New strategies are needed for breast cancer treatment and one initial step is to test new chemotherapeutic drugs in breast cancer cell lines, to choose candidates for further studies towards clinical use.


The cytotoxic effects of a biogenic polyamine analogue - norspermidine - and its trinuclear Pd(II) and Pt(II) complexes - Pd(3)NSpd(2) and Pt(3)NSpd(2), respectively - were investigated in one immortalized normal-like and three breast cancer cell lines. The normal-like MCF-10A cells were least sensitive to the compounds, while growth inhibition and cell death was observed in the cancer cell lines. Norspermidine and its Pd(II) complex were generally shown to have stronger antiproliferative effects than the corresponding Pt(II) complex. Moreover, both norspermidine and the Pd(II) complex reduced the cellular activity of the growth-related enzyme, ornithine decarboxylase (ODC) to a lower level than the Pt(II) complex in most of the cell lines examined. Treatment with norspermidine or the Pd(II) complex reduced the number of colonies formed in a soft agar assay performed with the breast cancer cell lines, indicating that these compounds reduced the malignancy of the breast cancer cells. The effect of norspermidine or the Pd(II) complex on colony formation was much stronger than that observed for the Pt(II) complex. The results from a new mammalian genotoxicity screen together with those of a single cell gel electrophoresis assay indicated that none of the drugs were genotoxic at a 25 µM concentration.

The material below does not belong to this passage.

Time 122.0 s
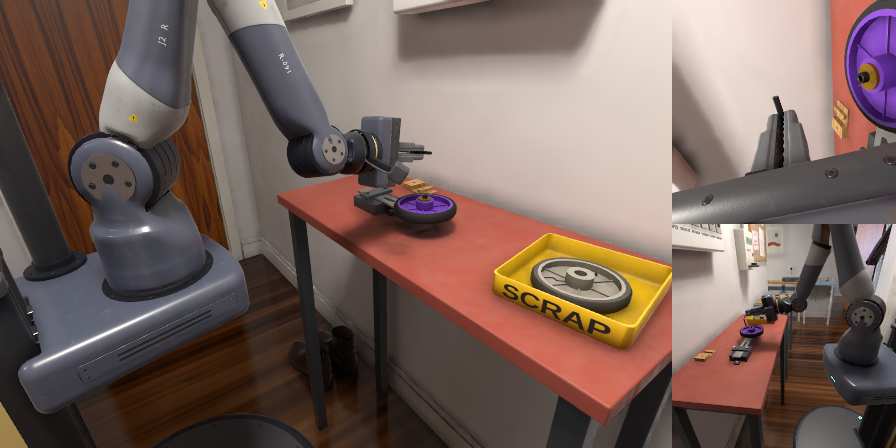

Overall, norspermidine and its Pd(II) complex were shown to have strong antiproliferative effects. In comparison, the effects obtained with the Pd(II) complex were much stronger than that of the Pt(II) complex. The results obtained in the present study demonstrate that the trinuclear Pd(II) complex of norspermidine (Pd(3)NSpd(2)) may be regarded as a potential new metal-based drug against breast cancer, coupling a significant efficiency to a low toxicity.